No, it was worse than leaving something behind.
I’d failed.
Divorce is, at its very core, the ultimate failure. You can blame many things on circumstances: you lost your condo because of the recession, you lost your job because of downsizing, your album failed because of distribution interruptions. But divorce? You just picked the wrong person. You were wrong, all the way around, about him and, worse, about yourself. You did it all wrong, and there’s no absolution. Even if you’re both better off being apart, when you say, “I’m divorced,” it means, “I failed.”
My bread always rose. I got out every stain. My curtains always hung straight. I hated failure more than anything.
One night as I was roughly drying Ellie with a towel I’d have to wash in the tub that took hours to drain, she said with four-year-old honesty, “You used to be fun, Mama. I liked you better then.” She wrapped her arms around my neck, smacked a kiss to my cheek, and raced away, bare bottomed and joyful.
The day after she told me I wasn’t fun was Thanksgiving. I would be fun, by god. I would find where my fun was hiding if it killed me. Hand in hand, we walked to the corner store and bought one turkey breast. I called my twin, even though I knew she had plans with her boyfriend, and left her a message. On our walk home, I pushed Ellie in the swing at the playground until my arms were sore.
At home, I dug through the boxes in the garage until I found what I was looking for: a toaster oven Paul and I had received as a wedding gift and had never used. Ellie was enchanted by the two dials and the high-pitched pings it made. She loved its loud ticking. I cut two potatoes into small pieces and cooked them next to the breast. When they were done, I mashed them, adding salt and the cheap margarine I had started buying. I cut the turkey into two pieces.

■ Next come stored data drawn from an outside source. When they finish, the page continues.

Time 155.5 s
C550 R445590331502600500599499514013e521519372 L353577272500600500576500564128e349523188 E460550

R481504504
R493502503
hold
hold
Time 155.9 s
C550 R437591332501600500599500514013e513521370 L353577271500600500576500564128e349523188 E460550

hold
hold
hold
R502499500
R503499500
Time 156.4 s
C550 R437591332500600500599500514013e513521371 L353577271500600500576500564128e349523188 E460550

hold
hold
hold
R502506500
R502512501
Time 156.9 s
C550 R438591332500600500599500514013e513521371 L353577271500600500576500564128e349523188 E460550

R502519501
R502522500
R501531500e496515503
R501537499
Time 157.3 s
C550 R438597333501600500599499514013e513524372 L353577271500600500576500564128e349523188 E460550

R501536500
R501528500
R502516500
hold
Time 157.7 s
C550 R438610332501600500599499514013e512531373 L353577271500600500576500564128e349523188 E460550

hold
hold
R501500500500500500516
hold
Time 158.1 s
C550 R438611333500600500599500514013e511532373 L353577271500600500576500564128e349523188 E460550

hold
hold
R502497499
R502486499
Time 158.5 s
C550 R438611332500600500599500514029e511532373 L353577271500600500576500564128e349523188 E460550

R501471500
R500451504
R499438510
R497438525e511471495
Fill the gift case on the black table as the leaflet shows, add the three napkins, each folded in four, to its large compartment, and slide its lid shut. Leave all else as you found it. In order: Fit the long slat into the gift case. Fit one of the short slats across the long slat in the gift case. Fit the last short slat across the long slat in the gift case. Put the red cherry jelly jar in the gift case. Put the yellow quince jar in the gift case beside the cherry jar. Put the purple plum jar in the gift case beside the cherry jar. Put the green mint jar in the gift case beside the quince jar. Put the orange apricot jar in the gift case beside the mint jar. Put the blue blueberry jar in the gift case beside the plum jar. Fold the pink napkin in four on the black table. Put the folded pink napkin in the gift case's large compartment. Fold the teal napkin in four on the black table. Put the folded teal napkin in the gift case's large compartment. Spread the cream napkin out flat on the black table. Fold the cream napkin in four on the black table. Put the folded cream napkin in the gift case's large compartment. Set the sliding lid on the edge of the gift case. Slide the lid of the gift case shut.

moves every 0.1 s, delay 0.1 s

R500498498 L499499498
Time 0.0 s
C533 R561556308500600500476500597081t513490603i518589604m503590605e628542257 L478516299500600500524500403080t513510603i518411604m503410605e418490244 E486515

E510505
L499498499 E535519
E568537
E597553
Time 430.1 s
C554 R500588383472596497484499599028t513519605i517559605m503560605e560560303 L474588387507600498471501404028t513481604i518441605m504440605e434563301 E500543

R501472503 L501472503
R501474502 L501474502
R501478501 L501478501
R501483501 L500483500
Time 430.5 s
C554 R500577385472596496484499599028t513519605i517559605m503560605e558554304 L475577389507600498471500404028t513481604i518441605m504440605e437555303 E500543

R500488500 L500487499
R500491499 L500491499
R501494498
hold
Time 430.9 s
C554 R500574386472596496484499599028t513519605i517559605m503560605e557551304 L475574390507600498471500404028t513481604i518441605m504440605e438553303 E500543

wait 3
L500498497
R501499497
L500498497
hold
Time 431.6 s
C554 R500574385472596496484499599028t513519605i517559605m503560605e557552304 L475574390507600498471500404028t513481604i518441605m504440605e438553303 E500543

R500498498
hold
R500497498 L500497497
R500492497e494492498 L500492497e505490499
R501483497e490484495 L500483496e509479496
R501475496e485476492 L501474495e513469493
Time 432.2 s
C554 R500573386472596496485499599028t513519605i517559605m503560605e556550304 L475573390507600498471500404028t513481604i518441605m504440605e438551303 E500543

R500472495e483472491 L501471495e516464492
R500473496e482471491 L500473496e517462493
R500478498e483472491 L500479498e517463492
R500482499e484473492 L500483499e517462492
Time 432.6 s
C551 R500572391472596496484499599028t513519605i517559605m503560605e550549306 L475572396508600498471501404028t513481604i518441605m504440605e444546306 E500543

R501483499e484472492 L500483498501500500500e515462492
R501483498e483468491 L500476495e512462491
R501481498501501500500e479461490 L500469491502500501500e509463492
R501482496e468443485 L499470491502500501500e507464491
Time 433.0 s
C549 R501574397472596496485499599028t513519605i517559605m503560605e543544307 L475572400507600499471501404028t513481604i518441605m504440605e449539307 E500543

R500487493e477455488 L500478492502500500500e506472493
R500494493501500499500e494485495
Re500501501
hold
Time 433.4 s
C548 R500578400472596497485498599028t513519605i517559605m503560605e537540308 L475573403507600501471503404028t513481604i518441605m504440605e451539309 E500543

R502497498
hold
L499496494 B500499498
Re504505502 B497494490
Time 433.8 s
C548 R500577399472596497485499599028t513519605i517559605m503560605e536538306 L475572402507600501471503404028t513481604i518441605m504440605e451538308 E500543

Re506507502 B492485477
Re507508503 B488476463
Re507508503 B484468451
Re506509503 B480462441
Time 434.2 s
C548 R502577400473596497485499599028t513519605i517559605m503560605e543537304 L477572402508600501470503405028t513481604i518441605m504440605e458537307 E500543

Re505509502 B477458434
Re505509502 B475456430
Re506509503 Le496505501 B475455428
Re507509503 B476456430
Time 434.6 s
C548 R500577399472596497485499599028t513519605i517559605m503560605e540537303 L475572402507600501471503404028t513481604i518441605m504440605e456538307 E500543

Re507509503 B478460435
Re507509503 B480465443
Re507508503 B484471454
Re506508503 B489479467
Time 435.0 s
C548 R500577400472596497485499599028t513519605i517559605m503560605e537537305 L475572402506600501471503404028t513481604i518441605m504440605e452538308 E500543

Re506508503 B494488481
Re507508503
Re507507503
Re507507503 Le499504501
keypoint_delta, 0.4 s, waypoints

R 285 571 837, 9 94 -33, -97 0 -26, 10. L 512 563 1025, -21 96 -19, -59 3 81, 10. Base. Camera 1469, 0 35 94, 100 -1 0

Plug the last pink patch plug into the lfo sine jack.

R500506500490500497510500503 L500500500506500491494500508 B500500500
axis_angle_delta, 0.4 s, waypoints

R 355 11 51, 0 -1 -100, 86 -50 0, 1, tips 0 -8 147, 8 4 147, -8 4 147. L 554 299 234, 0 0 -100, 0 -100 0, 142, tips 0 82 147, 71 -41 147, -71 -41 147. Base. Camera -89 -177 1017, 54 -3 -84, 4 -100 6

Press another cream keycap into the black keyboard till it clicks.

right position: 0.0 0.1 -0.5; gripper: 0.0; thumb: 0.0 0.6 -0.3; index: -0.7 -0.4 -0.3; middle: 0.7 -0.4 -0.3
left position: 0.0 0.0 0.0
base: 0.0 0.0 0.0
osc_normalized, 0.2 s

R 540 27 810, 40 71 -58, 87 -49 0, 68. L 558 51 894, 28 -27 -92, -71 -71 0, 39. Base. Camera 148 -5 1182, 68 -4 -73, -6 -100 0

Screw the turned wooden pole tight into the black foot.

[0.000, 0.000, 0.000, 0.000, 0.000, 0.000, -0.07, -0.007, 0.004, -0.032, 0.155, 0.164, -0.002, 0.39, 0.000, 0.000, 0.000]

The front door burst open. My twin sister, Mariana, tumbled in. She was bleeding from both elbows and both knees, but she was laughing. “I couldn’t get a ride from Robby’s house, but I borrowed a bike. I kept falling off. I don’t think I’ve ridden one since we were kids. But I’m here! I rode all the way here!”
I boggled at her. “Robby lives in Fremont.” A bike ride that length would take four hours, at least.
“Okay, I took BART. And then two buses. I couldn’t get the bus bike rack down, though, and two guys had to help me. Then I fell off again and a pizza delivery guy almost ran me over with his car, and he felt so bad about it that he gave me two pizzas because they were made wrong. One’s Hawaiian and the other is pepperoni and green onions, which is weird but we can handle that, right? They’re bungee-corded to the rack. Ellie-belly, wanna help me carry them in?” Ellie, who was already jumping up and down, squealed in delight.
Together at my big family table, we ate small bites of turkey and potatoes and enormous bites of pizza, using our hands for everything (even the mashed potato!) just because we could. We guzzled sodas I’d found in the garage when I’d been looking for the toaster oven. We let Ellie draw all over the driveway with all the chalk colors, and then we spent an hour playing hopscotch. We played jump rope. After she fell asleep on the couch, my sister and I talked into the late hours over a bottle of cheap wine she’d miraculously managed not to break any of the times she’d fallen off the bike. All three of us slept in my bed that night, together.
And I was thankful again, for everything.